Customers aren’t likely to click beyond page 1 when looking for search results. This is why having good SEO for your small business is so important. Strategic SEO gets you onto page one and into the consumer’s mind.

If you keep appearing in a customer’s search results, then you will begin to build brand awareness.

 

2. Find new customers and increase traffic

SEO allows small businesses to reach a larger audience of people through optimisation of the website. It levels the playing field against bigger fish on the internet. When your SEO brings you to the front page, and the top search results, this exposes you to a wider audience and more customers.

The organic search results generated by SEO, i.e. those people who find you by typing a search query into Google, are where new customers come from.

What is cool about raising organic search wins is more visitors to your website. This can give you a higher page authority, which again is an SEO perk and will raise you in the SERP.

If your new customers have a great experience, they might just go tell their friends, or post about you on other websites, which starts to give you backlinks, and again, a higher page ranking for you.
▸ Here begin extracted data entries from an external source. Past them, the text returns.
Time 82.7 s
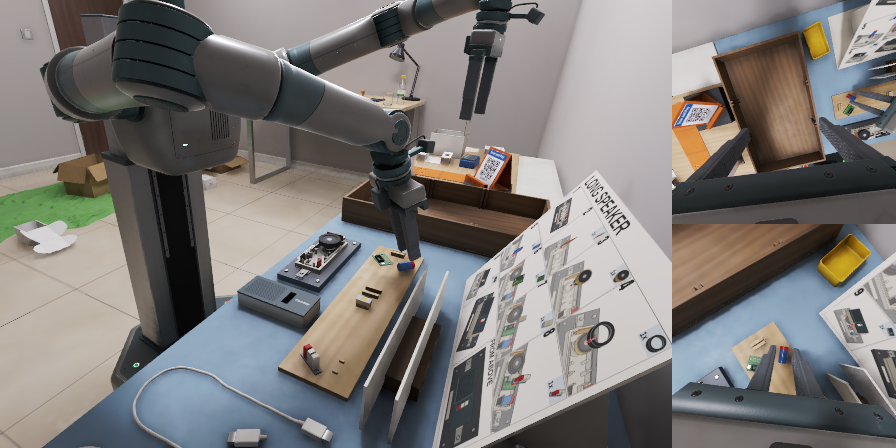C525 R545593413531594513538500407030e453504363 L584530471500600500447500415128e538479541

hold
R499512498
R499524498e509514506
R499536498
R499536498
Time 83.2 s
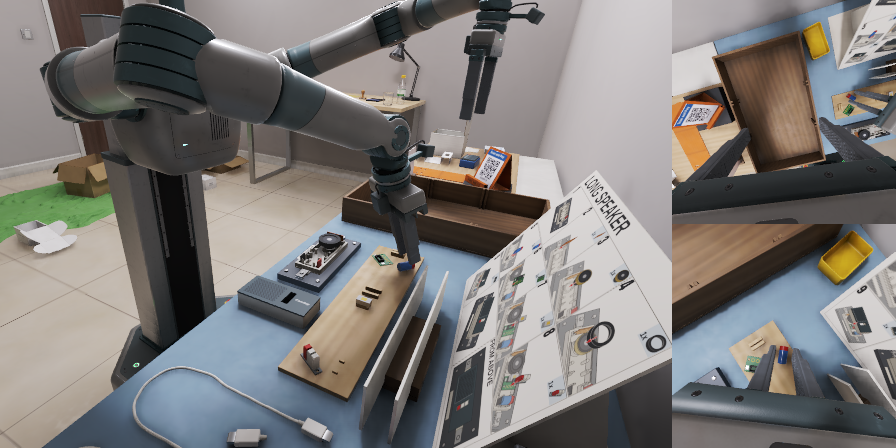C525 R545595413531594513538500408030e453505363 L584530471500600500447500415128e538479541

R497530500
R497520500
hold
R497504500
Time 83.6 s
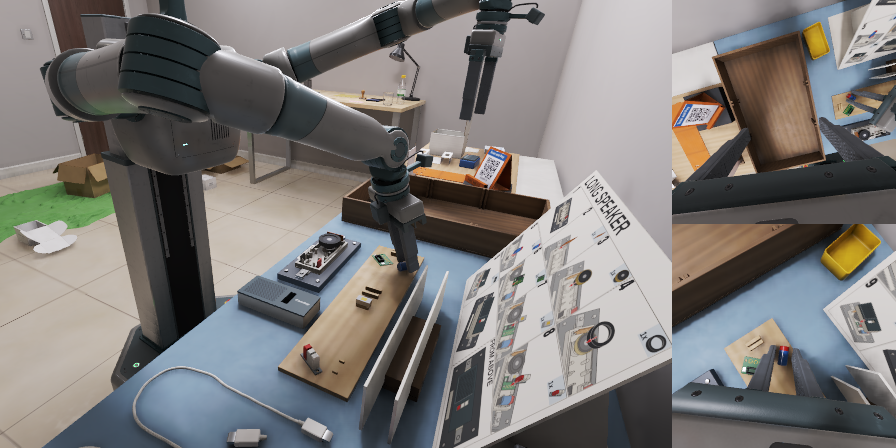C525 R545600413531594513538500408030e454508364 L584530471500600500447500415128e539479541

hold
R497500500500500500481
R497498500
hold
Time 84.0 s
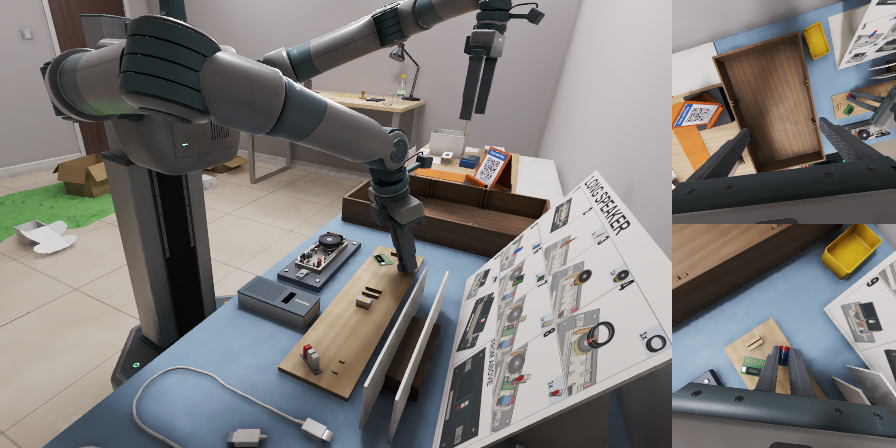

Good news, don’t you think?

 

3. Staying Ahead of the Competition

When you optimise your site, it can surpass the sites of your competitors which may not be optimised. This can give you a competitive advantage.

Optimising your website, for image sizes, video links, and other content will give your page a faster load time. This can give your website a higher Page Authority, which can push you above your competition on SERP.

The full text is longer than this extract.